Many retirees have shifted their focus from fixed income to equity dividends to avoid these risks. Unfortunately, the search for yield has stretched the valuations of top-paying dividend sectors, like utilities and energy companies. Real estate investment trusts, or REITs, and other dividend-paying sectors have also become expensive in recent years.
Principal & Capital Gains
The lack of interest and dividend income has come amid a sharp rise in the S&P 500’s performance since the market bottom in 2009. In fact, the S&P 500 returned 31.5% in 2019 and 18.4% in 2020 compared to a long-term average of 9.6% since its inception. Retirees focused solely on interest, and dividends may have missed out on these big moves.

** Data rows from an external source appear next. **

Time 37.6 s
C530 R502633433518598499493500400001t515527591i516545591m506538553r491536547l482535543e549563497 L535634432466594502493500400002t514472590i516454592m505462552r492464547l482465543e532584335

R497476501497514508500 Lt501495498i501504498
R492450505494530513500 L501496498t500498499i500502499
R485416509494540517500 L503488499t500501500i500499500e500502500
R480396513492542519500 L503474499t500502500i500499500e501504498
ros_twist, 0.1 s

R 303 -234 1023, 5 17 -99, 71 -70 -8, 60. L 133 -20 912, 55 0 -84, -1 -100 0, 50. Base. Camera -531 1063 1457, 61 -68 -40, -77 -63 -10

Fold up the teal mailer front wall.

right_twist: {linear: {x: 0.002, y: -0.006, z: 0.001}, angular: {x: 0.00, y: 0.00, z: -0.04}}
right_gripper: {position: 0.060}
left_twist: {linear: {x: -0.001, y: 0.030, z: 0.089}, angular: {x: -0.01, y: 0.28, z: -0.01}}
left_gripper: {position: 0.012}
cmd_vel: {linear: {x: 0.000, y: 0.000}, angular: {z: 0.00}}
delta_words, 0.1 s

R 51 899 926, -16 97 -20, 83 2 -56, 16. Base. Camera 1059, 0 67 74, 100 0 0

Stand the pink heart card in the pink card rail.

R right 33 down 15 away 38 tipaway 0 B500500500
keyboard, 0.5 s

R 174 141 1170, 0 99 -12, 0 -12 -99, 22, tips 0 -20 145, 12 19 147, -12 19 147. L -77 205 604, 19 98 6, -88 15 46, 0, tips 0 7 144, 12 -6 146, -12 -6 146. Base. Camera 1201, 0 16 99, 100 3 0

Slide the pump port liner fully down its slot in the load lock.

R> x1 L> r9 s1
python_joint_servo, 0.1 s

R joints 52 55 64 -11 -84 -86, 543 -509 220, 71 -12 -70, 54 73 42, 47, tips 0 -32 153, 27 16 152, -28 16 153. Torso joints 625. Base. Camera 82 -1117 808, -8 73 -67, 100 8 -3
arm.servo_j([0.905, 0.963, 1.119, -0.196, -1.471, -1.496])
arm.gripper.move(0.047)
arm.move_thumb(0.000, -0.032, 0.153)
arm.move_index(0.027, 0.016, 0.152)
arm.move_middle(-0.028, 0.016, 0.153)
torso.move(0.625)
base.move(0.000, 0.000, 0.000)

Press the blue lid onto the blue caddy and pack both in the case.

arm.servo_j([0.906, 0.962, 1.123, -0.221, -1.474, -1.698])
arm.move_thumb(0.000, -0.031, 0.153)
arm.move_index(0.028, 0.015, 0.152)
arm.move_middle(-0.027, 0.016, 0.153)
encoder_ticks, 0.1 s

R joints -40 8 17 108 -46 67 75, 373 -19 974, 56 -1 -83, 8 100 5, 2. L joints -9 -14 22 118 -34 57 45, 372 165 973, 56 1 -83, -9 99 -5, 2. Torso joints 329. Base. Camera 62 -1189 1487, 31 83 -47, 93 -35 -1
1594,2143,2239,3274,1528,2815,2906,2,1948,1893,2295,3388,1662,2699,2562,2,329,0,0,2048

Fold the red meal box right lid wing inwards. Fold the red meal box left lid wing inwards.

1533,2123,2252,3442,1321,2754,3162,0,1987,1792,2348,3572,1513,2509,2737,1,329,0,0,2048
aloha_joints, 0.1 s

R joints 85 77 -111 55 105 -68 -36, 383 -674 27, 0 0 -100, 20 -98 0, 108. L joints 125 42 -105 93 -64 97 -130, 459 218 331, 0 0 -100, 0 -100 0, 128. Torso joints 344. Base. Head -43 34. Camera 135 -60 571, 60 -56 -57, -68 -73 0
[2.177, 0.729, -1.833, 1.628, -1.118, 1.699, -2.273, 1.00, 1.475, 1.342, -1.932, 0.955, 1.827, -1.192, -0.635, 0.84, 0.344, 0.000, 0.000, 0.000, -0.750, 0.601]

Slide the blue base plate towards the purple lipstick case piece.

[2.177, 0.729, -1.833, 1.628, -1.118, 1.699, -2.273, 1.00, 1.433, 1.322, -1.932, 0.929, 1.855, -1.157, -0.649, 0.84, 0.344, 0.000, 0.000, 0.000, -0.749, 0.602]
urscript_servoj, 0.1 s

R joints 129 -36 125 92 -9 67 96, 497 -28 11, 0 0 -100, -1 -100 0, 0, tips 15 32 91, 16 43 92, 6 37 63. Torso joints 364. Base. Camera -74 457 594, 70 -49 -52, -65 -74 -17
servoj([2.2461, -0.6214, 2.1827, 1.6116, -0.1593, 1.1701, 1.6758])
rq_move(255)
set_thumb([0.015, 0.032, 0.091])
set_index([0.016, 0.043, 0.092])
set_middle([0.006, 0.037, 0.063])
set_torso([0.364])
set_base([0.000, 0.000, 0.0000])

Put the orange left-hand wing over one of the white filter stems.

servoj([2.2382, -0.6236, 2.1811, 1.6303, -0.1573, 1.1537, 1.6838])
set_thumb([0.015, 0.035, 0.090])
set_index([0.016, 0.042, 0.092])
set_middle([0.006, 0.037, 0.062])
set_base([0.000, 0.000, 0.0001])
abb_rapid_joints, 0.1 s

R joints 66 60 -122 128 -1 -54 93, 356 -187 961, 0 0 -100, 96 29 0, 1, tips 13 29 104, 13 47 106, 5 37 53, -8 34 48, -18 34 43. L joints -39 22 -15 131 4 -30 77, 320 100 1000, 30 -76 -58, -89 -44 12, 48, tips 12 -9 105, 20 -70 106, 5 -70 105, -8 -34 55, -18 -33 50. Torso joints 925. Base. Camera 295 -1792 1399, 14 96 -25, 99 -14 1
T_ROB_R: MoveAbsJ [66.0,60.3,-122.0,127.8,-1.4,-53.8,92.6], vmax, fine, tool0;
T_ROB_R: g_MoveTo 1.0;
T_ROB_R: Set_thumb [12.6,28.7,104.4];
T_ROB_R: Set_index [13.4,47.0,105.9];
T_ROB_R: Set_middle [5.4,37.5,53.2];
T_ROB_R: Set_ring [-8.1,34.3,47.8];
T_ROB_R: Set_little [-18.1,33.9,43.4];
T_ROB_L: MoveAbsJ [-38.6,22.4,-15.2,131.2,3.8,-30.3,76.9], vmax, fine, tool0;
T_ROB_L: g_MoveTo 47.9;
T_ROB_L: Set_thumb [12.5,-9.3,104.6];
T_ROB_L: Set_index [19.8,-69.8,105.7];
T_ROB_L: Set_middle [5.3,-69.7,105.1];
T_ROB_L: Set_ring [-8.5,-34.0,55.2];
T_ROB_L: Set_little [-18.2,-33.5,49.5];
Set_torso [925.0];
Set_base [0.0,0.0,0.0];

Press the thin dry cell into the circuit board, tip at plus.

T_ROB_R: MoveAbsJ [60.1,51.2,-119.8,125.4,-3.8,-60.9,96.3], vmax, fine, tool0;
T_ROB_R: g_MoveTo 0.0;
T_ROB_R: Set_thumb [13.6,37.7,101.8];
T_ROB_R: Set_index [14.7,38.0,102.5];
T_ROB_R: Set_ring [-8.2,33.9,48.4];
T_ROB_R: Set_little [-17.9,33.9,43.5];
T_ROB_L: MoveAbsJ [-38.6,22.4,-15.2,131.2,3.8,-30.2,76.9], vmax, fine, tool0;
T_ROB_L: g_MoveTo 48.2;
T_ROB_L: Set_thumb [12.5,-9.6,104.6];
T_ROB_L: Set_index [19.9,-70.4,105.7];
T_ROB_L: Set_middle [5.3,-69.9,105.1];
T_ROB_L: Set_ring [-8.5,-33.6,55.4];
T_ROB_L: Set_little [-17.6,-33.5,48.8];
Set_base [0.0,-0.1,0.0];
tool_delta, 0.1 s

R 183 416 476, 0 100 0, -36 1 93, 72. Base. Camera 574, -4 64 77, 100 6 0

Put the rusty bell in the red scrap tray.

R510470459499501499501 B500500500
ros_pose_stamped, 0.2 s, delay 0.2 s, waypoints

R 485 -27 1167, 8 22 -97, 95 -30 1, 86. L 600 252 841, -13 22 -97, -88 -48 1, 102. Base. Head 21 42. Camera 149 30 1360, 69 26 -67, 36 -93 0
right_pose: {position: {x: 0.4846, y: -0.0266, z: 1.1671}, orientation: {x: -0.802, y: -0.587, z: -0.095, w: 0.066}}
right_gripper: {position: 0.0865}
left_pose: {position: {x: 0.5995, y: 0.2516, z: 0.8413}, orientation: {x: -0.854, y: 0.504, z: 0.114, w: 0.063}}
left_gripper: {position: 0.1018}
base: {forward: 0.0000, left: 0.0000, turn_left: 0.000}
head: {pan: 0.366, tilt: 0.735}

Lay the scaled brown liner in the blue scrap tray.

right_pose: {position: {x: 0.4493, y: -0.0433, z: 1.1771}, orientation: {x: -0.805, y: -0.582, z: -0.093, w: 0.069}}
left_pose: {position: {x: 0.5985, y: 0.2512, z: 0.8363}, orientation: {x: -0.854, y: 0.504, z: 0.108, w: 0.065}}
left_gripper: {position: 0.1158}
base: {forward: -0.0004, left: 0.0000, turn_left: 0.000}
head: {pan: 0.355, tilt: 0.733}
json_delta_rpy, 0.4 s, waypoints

That said, the S&P 500 has historically bounced back from sharp declines. The index posted a 28.7% gain in 2003 and a 26.4% gain in 2008. Retirees relying on a drawdown of principal may experience some sharp losses, but the subsequent rebounds could be enough to sustain the entire portfolio over the long-term assuming they are well diversified.
Adjusting to Today’s Market
That said, some advice may need to be adjusted given the current environment. A retirement portfolio following the 60/40 strategy – or 60% equities and 40% bonds – could see limited income from bonds and a steep decline in the portfolio’s value if yields rise. These investors may want to consider making some changes to de-risk their portfolio.
Municipal bonds, convertible bonds and preferred stocks may provide less risky after-tax income, while a diversified portfolio of dividend stocks can boost equity-related income. While chasing higher yields from riskier issuers may boost income, risk-adjusted returns could suffer if these issuers start to default in a rising rate environment.
Don’t forget to explore our Portfolio Management channel to learn about different ways to rebalance your portfolio.
The Bottom Line
At the same time, investors should review their asset allocations to ensure that they are appropriately balancing these four sources of income while being mindful of the current market dynamics.